All three did a disappearing act in 1998, leaving travelers cramped, hungry and irritated. Other perks that went “poof” included peanuts on flights and some mileage rewards.

If you thought 1997 was a bad year for travel – and it was – then 1998 was an awful year. Perhaps the most galling part is that the travel industry told us, with a completely straight face, that these cutbacks were for our own good.

Room service edged closer toward extinction. Before long, that friendly waiter delivering an overpriced meal to your room could be a thing of the past. Close to 75 percent of hotels under construction won’t have restaurants or room service, according to research by PKF Consulting in Atlanta. The percentage of hotels that offer dining options slipped by 3 percent to 35 percent in 1998.

Why? Cutting expenses helps properties keep room rates down. And we want cheaper rooms, right? But that’s not the only reason. “Hotels without room service have higher profit margins – an average of 50 percent,” says PKF’s Robert Mandelbaum. “A hotel with a restaurant has an average of a 25 percent profit margin.”

Airlines zapped advance-boarding passes, forcing their best customers to brave long ticket counter lines. Security was one of the primary reasons behind losing the early tickets. But at what cost?

“It’s a horror for us,” says Barbara Russell, a publishing executive from Merrimack, N.H. “The amount of disfavor that airlines create amongst business travelers will be remembered.”

Question to the airlines: When’s the last time a frequent flier hijacked a plane?

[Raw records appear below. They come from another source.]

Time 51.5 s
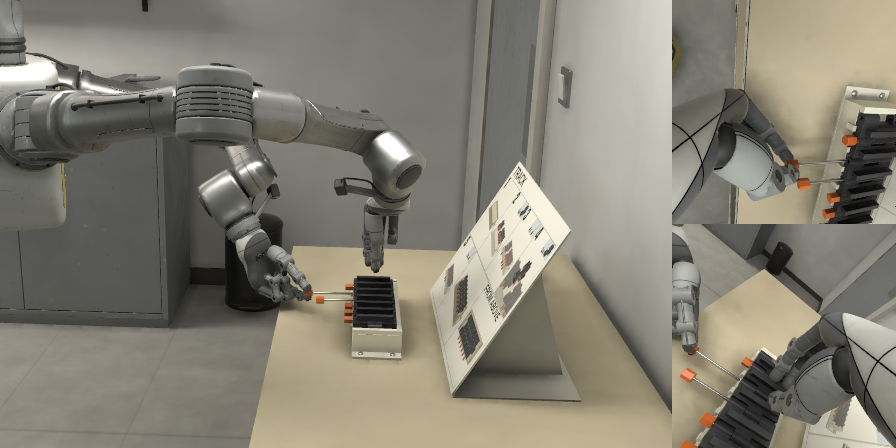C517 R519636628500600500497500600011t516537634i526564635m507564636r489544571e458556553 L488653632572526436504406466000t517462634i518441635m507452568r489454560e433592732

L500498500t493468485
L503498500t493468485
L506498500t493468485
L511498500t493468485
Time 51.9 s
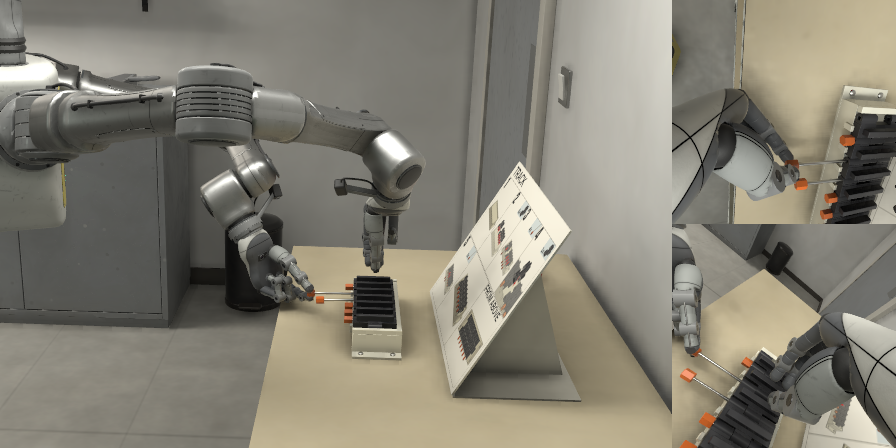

Legroom got scarce last year. As several airlines “remodeled” their forward cabins to add more first-class seats, they pushed the ones in steerage class closer together.

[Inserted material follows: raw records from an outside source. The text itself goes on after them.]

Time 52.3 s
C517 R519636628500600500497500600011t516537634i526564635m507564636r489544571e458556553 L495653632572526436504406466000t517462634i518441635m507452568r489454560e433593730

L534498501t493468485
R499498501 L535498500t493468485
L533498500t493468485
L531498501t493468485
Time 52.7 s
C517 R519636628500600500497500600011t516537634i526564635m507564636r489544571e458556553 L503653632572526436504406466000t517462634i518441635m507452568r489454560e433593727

Only TWA publicly owned up to doing it, but I’ve been getting anecdotal reports from passengers who say the pitch between economy-class seats has shrunk way past the barely-tolerable 30-inch mark on several carriers.

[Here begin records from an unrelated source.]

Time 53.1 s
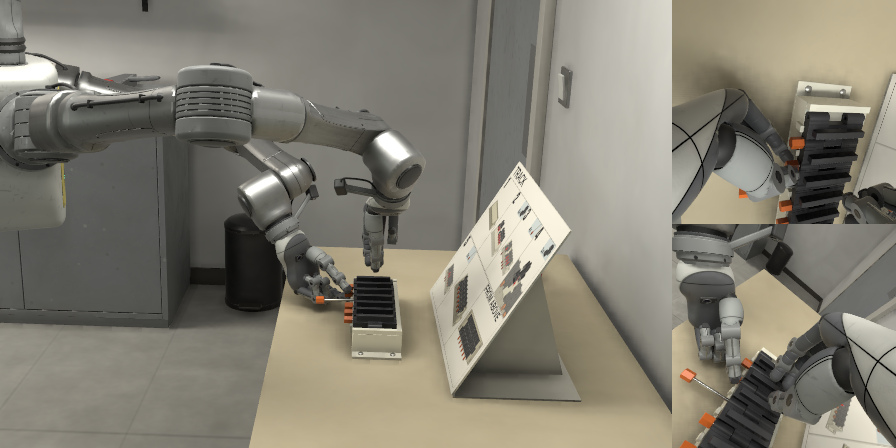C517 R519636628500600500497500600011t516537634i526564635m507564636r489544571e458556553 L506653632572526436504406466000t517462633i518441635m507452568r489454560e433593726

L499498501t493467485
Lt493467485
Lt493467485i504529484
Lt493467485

Airline executives say they’re doing us a favor. Vacationers get the cheap seats they demand and frequent fliers get more premium seating. But that’s ridiculous. Conditions in sardine class are now nothing less than uncivilized, while the few new first-class seats are impossible to secure unless you’re a quadruple-platinum frequent flier.

Result: a planeload of squished tourist and miffed business travelers. The most obvious beneficiary of this mile-high game of musical chairs are the airlines, because they get to add pricier seats in the front while keeping the inventory in the back. It’s your classic win-lose scenario.

Finally, if you like to collect miles you’re out of luck. Most of the big car-rental companies ended their participation in some airline mileage programs this year in an effort to – you guessed it – cut costs.

“They haven’t abandoned the programs,” notes car rental expert Warren Lieberman. “They’re just getting a little bit more selective about who they’re dealing with.”

Funny, but renting a car won’t get any cheaper as a result. I guess what the car rental companies should have said was that they were cutting their costs. Prices are actually expected to rise in 1999, meaning that we’ll get less for more.

Read enough? Yeah, me too. I take no pleasure in recalling what we’ve lost this year.